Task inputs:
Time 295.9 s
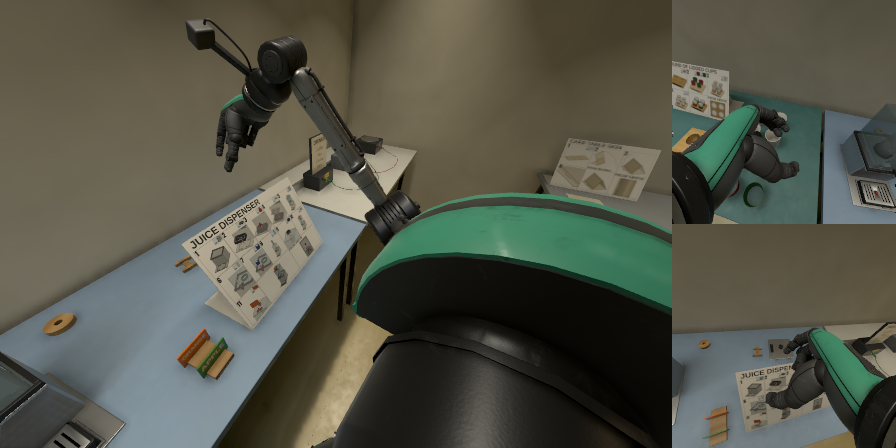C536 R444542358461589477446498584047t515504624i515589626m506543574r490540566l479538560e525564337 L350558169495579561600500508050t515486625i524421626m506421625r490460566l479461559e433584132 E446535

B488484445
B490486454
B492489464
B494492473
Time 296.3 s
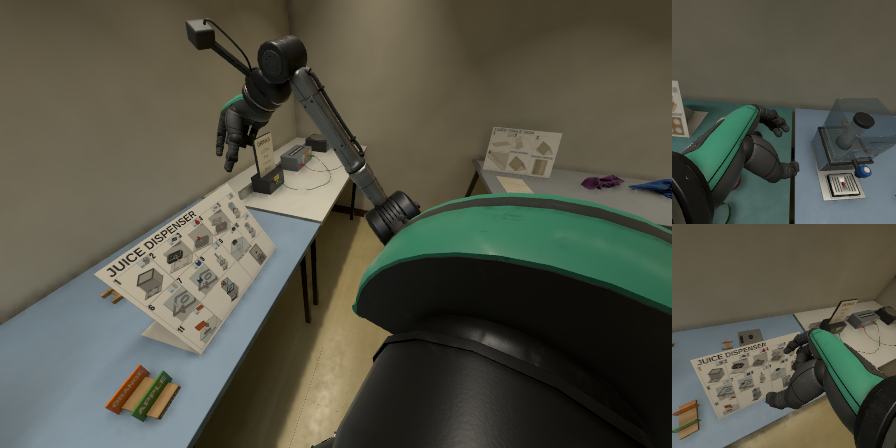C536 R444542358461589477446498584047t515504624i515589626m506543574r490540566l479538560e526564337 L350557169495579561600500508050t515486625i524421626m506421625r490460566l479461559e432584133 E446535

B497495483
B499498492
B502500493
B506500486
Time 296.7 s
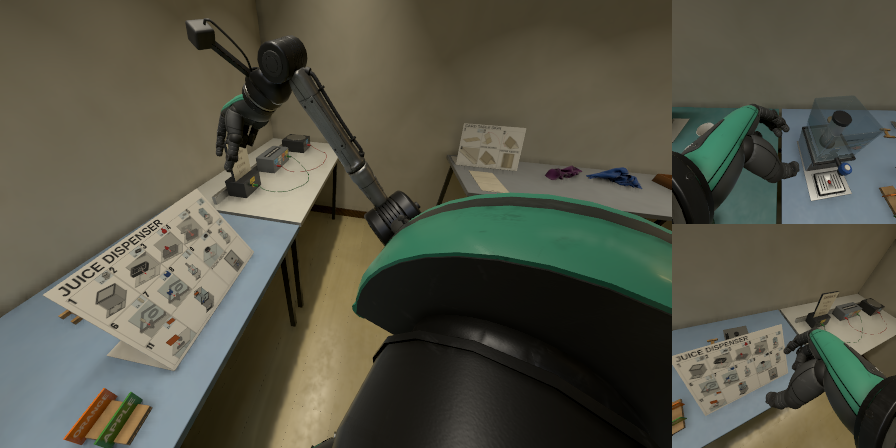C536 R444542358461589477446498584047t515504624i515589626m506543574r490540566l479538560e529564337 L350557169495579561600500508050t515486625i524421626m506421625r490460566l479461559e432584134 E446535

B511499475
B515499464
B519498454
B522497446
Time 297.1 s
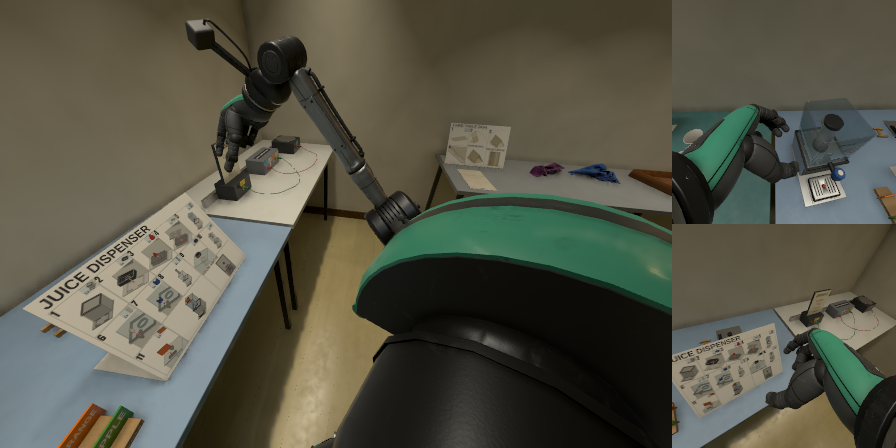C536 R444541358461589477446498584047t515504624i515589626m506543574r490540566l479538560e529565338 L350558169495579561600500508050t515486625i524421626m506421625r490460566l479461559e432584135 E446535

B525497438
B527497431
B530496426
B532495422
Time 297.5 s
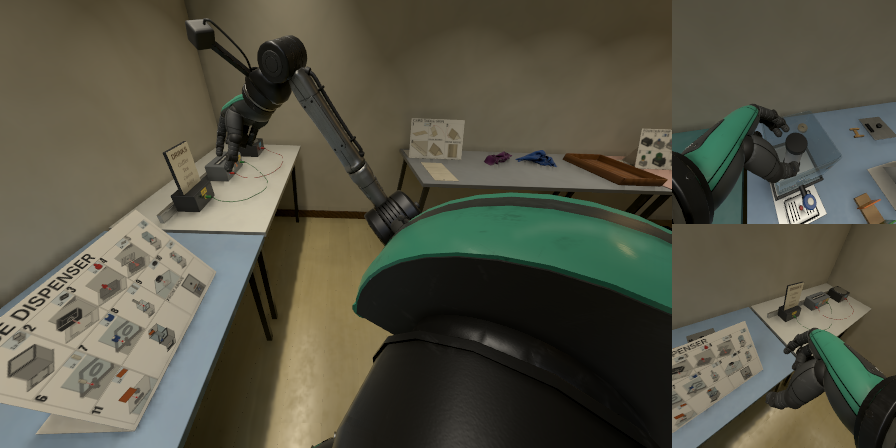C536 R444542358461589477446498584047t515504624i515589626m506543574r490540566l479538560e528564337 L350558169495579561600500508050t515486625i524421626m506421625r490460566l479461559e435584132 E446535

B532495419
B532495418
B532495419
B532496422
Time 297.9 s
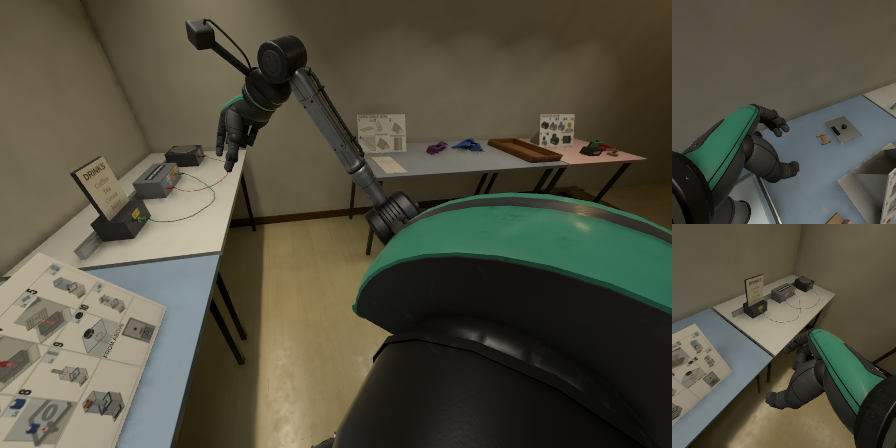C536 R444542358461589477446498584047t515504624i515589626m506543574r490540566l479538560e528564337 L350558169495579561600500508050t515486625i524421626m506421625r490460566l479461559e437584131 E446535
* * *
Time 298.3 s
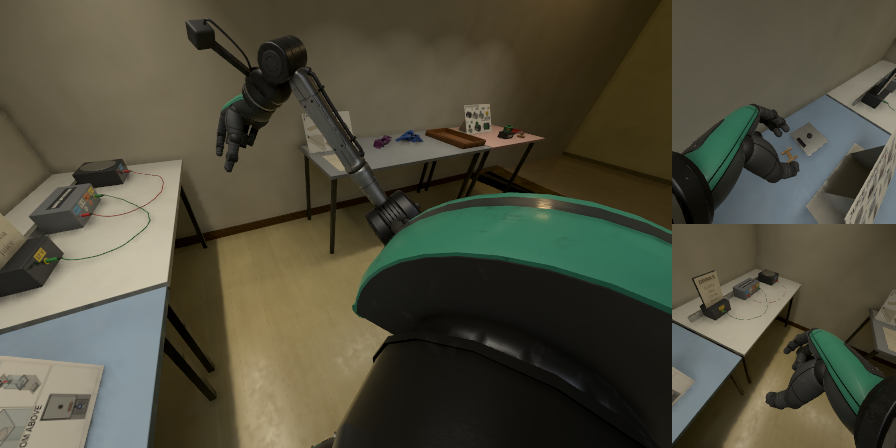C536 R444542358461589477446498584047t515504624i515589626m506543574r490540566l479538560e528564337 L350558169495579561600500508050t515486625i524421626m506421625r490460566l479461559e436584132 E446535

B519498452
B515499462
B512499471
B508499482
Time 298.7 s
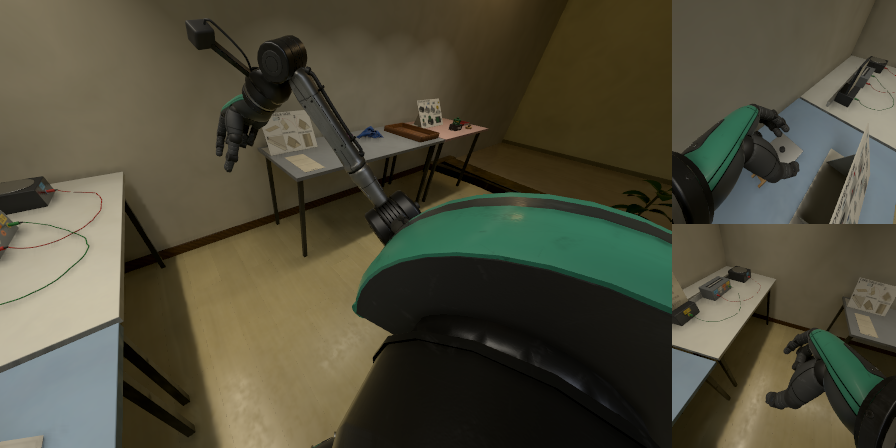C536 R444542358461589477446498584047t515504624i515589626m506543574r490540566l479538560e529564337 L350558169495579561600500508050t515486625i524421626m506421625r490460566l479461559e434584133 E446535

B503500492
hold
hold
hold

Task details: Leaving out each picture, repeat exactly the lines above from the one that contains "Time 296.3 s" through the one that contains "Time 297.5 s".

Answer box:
Time 296.3 s
C536 R444542358461589477446498584047t515504624i515589626m506543574r490540566l479538560e526564337 L350557169495579561600500508050t515486625i524421626m506421625r490460566l479461559e432584133 E446535

B497495483
B499498492
B502500493
B506500486
Time 296.7 s
C536 R444542358461589477446498584047t515504624i515589626m506543574r490540566l479538560e529564337 L350557169495579561600500508050t515486625i524421626m506421625r490460566l479461559e432584134 E446535

B511499475
B515499464
B519498454
B522497446
Time 297.1 s
C536 R444541358461589477446498584047t515504624i515589626m506543574r490540566l479538560e529565338 L350558169495579561600500508050t515486625i524421626m506421625r490460566l479461559e432584135 E446535

B525497438
B527497431
B530496426
B532495422
Time 297.5 s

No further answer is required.